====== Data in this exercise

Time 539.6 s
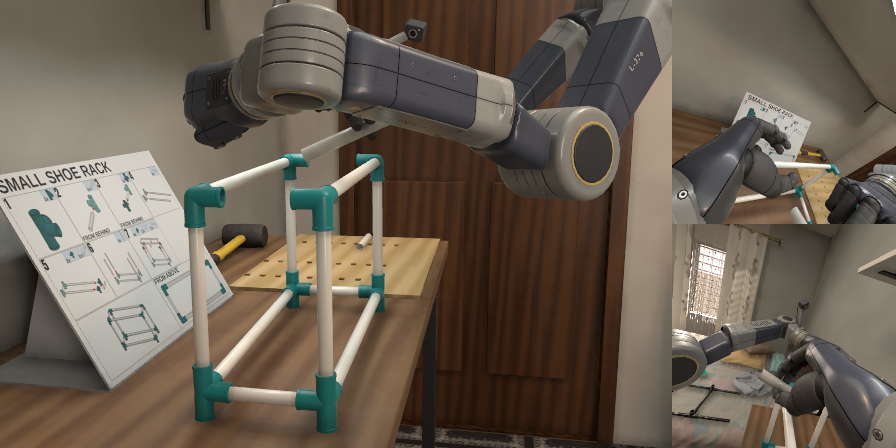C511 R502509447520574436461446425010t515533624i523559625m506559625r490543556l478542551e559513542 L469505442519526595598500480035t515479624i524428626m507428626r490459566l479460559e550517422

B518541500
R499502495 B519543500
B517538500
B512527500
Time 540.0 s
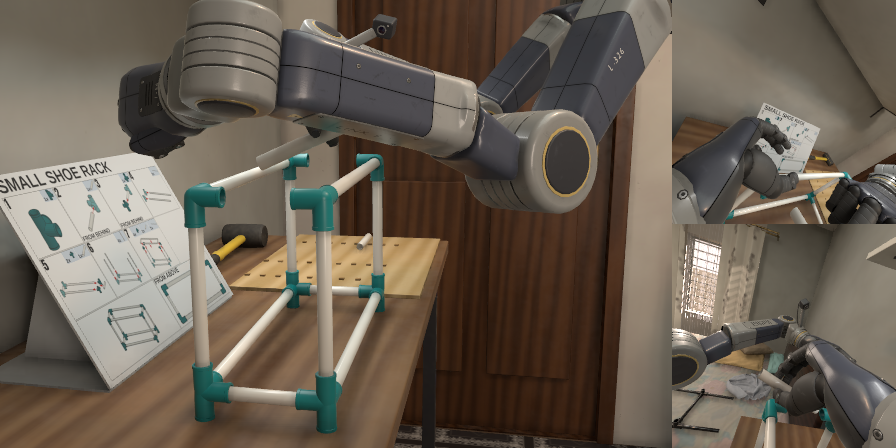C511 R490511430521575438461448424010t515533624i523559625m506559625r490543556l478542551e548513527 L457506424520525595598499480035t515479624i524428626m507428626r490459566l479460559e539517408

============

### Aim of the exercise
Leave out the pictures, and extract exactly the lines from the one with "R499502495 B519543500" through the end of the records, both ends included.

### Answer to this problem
R499502495 B519543500
B517538500
B512527500
Time 540.0 s
C511 R490511430521575438461448424010t515533624i523559625m506559625r490543556l478542551e548513527 L457506424520525595598499480035t515479624i524428626m507428626r490459566l479460559e539517408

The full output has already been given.